如今他们动作较之原作起事之时大为提前,但想来也不意外。
虚天殿中正魔两道元婴修士几乎尽殁,逆星盟若得此讯,自然要改弦更张,将谋划提早推行。
只是,此刻在罗宁的神识探查中,此岛上并没有韩立那小子的身影……
不过,这亦在情理之中,按原著时间线。
韩立因夺取虚天鼎,且天星城洞府内还有其部分噬金虫,他怀璧其罪,不得不回一趟天星城。

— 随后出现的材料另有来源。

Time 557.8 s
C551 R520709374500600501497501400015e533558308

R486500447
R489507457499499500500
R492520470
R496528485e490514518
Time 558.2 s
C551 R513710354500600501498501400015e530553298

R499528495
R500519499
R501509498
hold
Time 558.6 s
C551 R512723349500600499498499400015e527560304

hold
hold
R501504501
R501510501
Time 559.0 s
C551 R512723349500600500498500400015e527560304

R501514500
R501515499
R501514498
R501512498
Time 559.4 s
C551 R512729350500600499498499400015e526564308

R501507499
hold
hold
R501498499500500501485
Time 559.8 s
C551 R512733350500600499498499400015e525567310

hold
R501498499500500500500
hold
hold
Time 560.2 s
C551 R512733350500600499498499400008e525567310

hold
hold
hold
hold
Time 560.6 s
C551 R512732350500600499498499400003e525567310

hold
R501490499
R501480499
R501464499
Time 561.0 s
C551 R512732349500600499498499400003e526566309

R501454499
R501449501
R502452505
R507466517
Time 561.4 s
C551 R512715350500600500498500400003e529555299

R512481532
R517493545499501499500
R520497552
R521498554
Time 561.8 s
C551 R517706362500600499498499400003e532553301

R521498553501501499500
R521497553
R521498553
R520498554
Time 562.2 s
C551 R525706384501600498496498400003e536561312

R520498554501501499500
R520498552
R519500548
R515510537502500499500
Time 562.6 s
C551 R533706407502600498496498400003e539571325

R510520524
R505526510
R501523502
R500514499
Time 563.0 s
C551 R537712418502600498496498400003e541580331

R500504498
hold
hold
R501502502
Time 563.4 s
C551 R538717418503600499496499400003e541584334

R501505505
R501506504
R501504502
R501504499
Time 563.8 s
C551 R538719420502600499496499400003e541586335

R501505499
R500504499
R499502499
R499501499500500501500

但如今韩立既无虚天鼎,也无噬金虫,自然没必要再临此岛。
以罗宁对韩立此人的了解,若其察觉逆星盟之事。
此刻多半隐于外海某处,闭关潜修以消化虚天殿所得。
这厮性极谨审,未待风波稍定,断不会轻易现身,是其惯常之道。
另外,此地也没有罗宁要找的那位“靠山”。
星宫少主,凌玉灵的身影。
如此看来,她应是提前逃出去了……
但以逆星盟的布置,此女即便逃出南明岛,也未必能安全抵达天星城。
路上,恐怕还有追杀。
罗宁收回神识,注意力集中到那艘最大的飞船上。
绿袍老者与身旁两名结丹修士的传音交谈,清晰传入他的耳中。
“云龙兄,”左侧一名中年男子开口,声音带着忧虑。
“你说这次我等在本盟中接的是什么苦差事?此地距离星宫那般近,若是星宫带着大队人马及时赶来,我等岂不是成了瓮中之鳖?”
那绿袍老者,闻言沙哑一笑。
他捋了捋稀疏的胡须,缓缓道。
“李兄多虑了。如今,本盟已高举义旗,乱星海内海及外海星宫管辖的那些岛屿,皆在同一时间起事。星宫自顾不暇,哪有余力管这偏远之地?”
绿袍老者顿了顿,继续道。
“况且,此次起事计划周密,各地同时发动,星宫便是想救援,也分身乏术。等他们调集人手赶到,我等早已完成任务撤离了。”
那李姓修士闻言,轻叹一声,摇了摇头,不再言语。
绿袍老者右侧,一名马脸中年修士却开口问道。